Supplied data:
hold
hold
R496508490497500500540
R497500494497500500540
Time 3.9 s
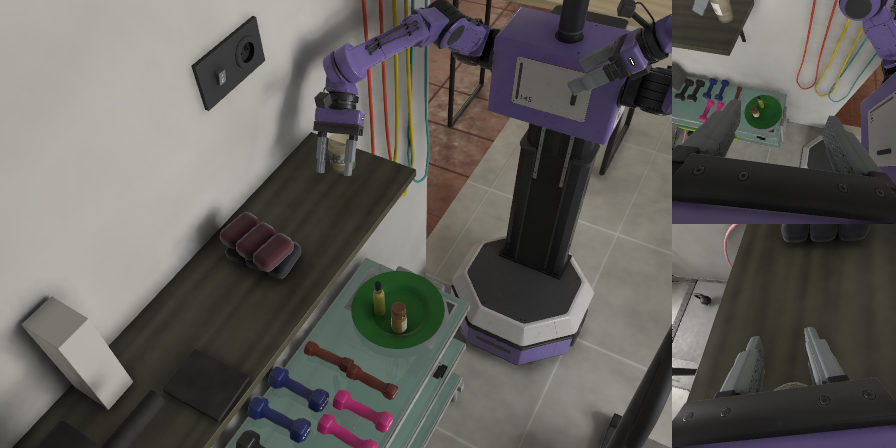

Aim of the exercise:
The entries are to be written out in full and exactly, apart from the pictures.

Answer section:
hold
hold
R496508490497500500540
R497500494497500500540
Time 3.9 s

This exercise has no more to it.